Single phase barium titanateebismuth ferrite ((1-x)BaTiO3-(x)BiFeO3, BTO-BFO) solid solutions were prepared using citric acid and ethylene glycol assisted sol-gel synthesis method. Depending on the dopant content the samples are characterized by tetragonal, tetragonal-pseudocubic, pseudocubic and rhombohedral structure as confirmed by Raman spectroscopy and XRD measurements. An increase of the BFO content leads to a reduction in the cell parameters accompanied by a decrease in polar distortion of the unit cell wherein an average particle size increases from 60 up to 350 nm. Non zero piezoresponse was observed in the compounds with pseudocubic structure while no polar distortion was detected in their crystal structure using X-ray diffraction method. The origin of the observed non-negligible piezoresponse was discussed assuming a coexistence of nanoscale polar and non-polar phases attributed to the solid solutions with high BFO content. A coexistence of the nanoscale regions having polar and non-polar character is considered as a key factor to increase macroscopic piezoresponse in the related compounds due to increased mobility of the domain walls and phase boundaries. (c) 2020 Elsevier B.V. All rights reserved.
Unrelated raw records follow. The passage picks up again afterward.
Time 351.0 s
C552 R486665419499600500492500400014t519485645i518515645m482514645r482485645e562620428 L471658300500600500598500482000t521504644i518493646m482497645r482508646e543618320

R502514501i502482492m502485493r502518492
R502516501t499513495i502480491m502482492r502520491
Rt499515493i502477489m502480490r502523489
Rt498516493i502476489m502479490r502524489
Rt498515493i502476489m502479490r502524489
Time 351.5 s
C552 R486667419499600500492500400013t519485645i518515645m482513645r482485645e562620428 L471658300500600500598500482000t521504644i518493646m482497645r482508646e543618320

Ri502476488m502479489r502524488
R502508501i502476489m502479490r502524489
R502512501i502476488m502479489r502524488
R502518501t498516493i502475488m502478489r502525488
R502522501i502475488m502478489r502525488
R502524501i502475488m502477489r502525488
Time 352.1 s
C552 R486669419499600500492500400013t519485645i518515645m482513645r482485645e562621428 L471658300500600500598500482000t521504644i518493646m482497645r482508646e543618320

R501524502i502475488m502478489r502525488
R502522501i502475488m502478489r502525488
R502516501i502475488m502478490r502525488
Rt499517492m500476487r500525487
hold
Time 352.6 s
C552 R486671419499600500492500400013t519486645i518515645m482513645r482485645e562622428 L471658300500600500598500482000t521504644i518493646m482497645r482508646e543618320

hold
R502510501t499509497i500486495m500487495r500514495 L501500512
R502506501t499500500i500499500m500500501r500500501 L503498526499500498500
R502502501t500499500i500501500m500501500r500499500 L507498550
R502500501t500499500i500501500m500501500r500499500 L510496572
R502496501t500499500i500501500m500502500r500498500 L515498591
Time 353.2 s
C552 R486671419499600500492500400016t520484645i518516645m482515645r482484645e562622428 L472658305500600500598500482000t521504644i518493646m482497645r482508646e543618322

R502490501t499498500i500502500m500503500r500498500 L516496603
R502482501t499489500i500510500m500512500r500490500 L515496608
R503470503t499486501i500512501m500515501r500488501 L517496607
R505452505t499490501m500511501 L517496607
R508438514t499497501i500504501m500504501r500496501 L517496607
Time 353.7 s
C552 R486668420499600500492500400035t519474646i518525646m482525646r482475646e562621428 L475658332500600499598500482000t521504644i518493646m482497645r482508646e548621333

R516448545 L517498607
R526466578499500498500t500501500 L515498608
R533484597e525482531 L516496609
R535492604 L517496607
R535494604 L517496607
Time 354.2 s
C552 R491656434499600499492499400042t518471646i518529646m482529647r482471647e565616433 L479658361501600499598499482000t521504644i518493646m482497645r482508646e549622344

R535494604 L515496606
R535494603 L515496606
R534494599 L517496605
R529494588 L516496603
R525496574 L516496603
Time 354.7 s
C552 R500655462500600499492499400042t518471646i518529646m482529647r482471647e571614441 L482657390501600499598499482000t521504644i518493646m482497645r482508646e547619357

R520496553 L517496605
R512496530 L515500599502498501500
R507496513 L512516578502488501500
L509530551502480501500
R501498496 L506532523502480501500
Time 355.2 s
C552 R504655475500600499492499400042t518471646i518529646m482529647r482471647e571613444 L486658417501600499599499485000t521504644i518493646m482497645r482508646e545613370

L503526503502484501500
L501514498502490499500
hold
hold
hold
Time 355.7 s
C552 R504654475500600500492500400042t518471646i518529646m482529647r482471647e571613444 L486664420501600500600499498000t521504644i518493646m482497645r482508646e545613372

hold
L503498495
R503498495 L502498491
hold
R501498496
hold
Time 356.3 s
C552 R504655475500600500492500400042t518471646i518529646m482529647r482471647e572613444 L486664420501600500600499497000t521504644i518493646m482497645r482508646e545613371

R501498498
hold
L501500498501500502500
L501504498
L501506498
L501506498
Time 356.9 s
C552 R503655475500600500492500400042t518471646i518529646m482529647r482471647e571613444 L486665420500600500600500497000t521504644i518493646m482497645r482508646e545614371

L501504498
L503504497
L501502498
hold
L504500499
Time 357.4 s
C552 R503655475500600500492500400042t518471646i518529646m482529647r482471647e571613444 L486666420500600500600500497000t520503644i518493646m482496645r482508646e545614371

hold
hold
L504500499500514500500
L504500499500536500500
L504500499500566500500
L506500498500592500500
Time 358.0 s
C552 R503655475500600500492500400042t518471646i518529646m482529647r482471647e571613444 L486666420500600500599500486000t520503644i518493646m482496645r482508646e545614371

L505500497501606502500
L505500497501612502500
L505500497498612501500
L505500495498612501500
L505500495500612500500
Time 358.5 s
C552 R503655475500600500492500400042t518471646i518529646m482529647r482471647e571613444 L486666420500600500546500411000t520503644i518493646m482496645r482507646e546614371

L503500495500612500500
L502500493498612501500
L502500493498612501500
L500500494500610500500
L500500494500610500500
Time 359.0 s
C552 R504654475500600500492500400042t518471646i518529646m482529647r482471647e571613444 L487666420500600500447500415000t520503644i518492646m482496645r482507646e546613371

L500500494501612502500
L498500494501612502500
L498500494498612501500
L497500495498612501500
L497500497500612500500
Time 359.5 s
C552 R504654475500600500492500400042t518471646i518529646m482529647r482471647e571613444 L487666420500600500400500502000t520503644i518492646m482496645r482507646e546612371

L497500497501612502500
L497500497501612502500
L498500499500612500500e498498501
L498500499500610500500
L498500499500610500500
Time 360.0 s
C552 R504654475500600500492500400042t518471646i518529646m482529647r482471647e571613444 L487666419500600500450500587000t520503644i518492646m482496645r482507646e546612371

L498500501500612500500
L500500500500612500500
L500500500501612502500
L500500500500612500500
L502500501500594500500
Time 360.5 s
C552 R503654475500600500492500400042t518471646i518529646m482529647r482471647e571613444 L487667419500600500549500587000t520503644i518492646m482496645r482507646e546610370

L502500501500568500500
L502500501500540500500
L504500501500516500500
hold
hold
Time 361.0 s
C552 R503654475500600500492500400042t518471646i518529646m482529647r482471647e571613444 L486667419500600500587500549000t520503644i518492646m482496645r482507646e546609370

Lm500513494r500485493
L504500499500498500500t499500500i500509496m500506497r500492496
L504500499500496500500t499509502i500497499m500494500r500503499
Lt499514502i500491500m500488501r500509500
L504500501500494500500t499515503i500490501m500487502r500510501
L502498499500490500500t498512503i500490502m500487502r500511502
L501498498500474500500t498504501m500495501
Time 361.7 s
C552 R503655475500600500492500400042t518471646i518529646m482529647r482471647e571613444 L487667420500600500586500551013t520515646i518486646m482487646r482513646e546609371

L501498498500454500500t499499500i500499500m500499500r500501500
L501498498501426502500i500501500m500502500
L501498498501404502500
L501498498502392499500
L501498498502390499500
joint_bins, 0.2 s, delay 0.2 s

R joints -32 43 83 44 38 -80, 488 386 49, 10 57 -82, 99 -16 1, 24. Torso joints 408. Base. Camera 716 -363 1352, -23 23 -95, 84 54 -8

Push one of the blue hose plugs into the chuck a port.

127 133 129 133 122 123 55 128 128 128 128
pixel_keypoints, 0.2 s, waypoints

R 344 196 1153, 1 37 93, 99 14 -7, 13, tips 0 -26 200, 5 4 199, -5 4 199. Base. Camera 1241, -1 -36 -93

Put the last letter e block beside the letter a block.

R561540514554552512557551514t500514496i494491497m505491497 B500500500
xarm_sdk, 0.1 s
Chemistry; Materials Science; Metallurgy & Metallurgical Engineering


Pakalniskis, A; Lukowiak, A; Niaura, G; Gluchowski, P; Karpinsky, DV; Alikin, DO; Abramov, AS; Zhaludkevich, A; Silibin, M; Kholkin, AL; Skaudzius, R; Strek, W; Kareiva, A



The work has been done in frame of the project TransFerr. This project has received funding from the European Union's Horizon 2020 research and innovation programme under the Marie Sklodowska-Curie grant agreement No. 778070. The scanning probe microscopy study was funded by RFBR (grant No. 19-52-04015) and BRFFR (grant No. F19RM-008). The equipment of the Ural Center for Shared Use Modern nanotechnology UrFU was used. Sample structural characterization was funded by RFBR (grant #18-38-20020 mol_a_ved). M.S. also acknowledges Russian academic excellence project 5-100 for Sechenov University. This work was developed within the scope of the project CICECO-Aveiro Institute of Materials, refs. UIDB/50011/2020 & UIDP/50011/2020, financed by national funds through the FCT/MEC.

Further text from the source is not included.